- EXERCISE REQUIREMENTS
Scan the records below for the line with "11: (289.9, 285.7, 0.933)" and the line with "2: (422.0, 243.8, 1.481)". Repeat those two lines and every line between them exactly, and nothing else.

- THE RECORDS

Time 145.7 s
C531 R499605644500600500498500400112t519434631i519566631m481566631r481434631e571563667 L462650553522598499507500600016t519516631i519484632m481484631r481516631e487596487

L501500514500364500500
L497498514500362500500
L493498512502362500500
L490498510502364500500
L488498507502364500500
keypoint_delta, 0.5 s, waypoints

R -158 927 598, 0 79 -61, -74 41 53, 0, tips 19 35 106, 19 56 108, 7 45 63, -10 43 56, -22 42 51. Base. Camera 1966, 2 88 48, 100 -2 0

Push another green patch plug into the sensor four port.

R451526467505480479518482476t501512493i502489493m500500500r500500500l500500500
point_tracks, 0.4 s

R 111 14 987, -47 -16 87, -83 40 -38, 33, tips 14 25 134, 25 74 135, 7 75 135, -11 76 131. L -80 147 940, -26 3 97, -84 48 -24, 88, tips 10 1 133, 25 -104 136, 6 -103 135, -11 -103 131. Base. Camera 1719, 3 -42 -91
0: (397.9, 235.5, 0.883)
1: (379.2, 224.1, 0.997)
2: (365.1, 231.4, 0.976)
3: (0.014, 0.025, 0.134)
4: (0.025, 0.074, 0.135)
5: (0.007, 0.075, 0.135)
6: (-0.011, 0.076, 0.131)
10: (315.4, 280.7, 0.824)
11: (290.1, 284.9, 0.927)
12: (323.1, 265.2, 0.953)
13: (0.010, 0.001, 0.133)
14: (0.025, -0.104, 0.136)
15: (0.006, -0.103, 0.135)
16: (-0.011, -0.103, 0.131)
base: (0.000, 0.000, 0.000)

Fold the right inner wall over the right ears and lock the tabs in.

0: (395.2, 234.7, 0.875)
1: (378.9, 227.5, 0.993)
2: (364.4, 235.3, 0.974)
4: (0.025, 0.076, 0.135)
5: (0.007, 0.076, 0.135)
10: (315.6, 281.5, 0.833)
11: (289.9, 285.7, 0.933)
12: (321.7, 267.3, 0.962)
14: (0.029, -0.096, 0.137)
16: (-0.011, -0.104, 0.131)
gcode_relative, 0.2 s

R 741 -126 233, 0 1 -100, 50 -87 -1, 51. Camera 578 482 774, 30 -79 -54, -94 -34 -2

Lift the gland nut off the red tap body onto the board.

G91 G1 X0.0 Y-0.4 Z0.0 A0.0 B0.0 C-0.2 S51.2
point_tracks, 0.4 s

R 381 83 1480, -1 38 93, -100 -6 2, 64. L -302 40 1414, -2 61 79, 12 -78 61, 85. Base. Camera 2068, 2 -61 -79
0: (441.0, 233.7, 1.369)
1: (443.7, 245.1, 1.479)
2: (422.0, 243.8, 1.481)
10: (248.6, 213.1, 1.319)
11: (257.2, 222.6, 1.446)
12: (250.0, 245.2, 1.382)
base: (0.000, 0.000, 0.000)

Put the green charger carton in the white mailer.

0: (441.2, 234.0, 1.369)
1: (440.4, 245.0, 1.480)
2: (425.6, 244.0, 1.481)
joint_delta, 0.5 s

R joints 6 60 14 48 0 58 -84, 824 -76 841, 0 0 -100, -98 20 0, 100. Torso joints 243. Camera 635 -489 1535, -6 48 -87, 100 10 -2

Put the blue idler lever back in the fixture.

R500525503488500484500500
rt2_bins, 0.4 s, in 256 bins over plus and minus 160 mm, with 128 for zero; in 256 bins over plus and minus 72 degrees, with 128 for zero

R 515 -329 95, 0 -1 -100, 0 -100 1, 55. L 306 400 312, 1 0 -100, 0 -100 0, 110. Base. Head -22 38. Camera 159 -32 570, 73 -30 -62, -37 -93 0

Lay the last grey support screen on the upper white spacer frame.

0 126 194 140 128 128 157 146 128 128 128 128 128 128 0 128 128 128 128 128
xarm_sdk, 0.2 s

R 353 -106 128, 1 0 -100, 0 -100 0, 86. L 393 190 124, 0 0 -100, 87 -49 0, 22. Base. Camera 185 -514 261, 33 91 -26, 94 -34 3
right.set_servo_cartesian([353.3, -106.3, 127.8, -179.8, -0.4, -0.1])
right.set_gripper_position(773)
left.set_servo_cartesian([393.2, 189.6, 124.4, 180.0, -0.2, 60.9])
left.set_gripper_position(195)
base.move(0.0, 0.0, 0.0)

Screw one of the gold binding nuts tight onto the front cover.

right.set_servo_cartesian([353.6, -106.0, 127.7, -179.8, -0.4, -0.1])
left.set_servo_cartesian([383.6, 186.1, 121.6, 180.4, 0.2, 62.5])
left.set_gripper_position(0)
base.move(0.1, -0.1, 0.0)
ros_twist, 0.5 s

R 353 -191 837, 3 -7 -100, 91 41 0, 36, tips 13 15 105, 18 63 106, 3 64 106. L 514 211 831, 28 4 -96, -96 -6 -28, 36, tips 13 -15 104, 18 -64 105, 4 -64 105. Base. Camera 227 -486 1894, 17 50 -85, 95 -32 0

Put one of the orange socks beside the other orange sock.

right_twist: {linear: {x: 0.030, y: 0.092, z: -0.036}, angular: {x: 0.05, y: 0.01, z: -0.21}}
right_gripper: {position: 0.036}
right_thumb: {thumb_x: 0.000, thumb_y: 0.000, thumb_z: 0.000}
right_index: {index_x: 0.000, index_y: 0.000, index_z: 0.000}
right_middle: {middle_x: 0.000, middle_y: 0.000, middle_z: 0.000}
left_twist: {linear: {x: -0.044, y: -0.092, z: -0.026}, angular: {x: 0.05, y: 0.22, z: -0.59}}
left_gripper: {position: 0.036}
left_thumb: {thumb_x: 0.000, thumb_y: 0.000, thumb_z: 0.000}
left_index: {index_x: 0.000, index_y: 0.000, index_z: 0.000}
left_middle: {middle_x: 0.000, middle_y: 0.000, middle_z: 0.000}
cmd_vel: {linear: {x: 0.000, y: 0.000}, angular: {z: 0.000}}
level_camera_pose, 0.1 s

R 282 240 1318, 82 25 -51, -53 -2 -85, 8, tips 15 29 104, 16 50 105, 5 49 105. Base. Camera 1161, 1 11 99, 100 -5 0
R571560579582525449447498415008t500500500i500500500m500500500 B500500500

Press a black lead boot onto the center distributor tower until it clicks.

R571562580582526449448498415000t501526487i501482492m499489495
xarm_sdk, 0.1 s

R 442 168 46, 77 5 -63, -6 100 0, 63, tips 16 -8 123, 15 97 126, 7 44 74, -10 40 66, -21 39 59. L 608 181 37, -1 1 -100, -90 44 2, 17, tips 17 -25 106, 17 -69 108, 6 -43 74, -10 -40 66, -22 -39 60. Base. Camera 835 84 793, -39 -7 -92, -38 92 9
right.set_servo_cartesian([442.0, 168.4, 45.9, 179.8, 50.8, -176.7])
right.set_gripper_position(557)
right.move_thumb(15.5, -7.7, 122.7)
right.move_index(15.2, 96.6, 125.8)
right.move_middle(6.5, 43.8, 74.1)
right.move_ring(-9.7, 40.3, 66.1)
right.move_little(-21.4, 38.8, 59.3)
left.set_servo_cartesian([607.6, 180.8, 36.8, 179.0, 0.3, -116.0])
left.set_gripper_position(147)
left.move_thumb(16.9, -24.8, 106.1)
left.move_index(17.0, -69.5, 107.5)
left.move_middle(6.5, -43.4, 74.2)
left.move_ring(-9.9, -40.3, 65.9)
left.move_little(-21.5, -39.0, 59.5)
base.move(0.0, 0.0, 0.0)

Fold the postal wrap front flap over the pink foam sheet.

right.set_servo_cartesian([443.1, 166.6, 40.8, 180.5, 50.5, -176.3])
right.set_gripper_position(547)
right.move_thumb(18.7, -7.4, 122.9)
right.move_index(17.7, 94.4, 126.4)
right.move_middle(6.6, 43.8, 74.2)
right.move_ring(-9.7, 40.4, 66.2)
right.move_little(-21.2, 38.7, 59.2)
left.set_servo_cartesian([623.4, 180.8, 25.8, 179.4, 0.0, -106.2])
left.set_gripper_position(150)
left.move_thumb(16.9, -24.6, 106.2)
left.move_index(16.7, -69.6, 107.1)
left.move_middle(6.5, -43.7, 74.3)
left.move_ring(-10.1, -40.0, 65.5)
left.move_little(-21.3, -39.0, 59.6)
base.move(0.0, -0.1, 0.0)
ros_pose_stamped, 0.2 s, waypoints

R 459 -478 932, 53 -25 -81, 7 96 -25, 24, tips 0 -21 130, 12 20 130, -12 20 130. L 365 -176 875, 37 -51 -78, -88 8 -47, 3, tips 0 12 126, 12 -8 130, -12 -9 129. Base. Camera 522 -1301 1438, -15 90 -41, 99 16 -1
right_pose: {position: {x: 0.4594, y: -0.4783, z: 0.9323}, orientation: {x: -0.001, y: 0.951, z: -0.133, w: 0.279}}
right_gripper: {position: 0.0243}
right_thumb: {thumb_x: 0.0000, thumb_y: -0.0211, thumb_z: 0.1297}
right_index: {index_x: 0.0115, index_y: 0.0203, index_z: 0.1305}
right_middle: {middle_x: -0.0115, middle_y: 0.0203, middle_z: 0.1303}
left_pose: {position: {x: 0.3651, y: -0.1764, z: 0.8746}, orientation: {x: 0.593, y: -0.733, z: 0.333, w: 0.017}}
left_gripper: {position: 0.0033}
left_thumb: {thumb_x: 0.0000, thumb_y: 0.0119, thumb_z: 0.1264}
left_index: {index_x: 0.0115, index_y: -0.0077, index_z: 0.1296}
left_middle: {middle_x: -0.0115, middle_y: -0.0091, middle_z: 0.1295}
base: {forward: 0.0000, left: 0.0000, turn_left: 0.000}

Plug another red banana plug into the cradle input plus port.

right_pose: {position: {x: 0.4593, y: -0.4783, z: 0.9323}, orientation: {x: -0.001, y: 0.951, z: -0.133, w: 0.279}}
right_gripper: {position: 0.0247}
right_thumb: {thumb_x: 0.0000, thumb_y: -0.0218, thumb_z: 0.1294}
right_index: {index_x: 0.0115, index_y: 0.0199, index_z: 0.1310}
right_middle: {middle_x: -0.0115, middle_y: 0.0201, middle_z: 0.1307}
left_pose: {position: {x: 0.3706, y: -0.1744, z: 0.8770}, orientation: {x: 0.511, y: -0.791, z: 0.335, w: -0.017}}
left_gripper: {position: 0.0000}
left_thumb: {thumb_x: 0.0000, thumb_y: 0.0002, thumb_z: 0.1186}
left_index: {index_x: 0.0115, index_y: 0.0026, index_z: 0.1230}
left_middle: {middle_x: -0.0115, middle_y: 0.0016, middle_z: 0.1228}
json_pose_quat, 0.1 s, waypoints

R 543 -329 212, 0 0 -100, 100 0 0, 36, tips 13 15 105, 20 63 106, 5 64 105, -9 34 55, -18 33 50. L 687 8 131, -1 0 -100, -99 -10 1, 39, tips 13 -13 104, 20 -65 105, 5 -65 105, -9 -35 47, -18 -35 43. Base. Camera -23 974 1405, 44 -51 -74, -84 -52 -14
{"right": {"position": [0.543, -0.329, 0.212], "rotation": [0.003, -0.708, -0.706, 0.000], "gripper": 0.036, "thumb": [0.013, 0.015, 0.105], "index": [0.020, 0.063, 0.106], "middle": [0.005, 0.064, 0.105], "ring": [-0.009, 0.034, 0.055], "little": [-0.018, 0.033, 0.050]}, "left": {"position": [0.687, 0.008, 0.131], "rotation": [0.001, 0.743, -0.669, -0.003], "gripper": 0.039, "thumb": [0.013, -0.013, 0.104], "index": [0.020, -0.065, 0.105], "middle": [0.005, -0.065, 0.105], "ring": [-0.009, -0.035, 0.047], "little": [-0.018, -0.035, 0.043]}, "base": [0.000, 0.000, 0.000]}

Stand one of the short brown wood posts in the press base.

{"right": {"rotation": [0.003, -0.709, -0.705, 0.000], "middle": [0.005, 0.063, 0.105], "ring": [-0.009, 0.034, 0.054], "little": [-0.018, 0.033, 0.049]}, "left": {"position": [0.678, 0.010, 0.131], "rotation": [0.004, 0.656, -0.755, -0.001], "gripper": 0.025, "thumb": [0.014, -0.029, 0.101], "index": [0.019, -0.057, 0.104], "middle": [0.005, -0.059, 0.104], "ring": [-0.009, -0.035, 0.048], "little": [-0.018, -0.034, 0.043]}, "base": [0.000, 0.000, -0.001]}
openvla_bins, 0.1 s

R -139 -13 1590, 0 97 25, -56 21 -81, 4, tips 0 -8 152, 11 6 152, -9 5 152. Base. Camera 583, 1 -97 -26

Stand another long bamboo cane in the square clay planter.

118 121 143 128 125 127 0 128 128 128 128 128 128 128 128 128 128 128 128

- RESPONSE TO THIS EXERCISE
11: (289.9, 285.7, 0.933)
12: (321.7, 267.3, 0.962)
14: (0.029, -0.096, 0.137)
16: (-0.011, -0.104, 0.131)
gcode_relative, 0.2 s

R 741 -126 233, 0 1 -100, 50 -87 -1, 51. Camera 578 482 774, 30 -79 -54, -94 -34 -2

Lift the gland nut off the red tap body onto the board.

G91 G1 X0.0 Y-0.4 Z0.0 A0.0 B0.0 C-0.2 S51.2
point_tracks, 0.4 s

R 381 83 1480, -1 38 93, -100 -6 2, 64. L -302 40 1414, -2 61 79, 12 -78 61, 85. Base. Camera 2068, 2 -61 -79
0: (441.0, 233.7, 1.369)
1: (443.7, 245.1, 1.479)
2: (422.0, 243.8, 1.481)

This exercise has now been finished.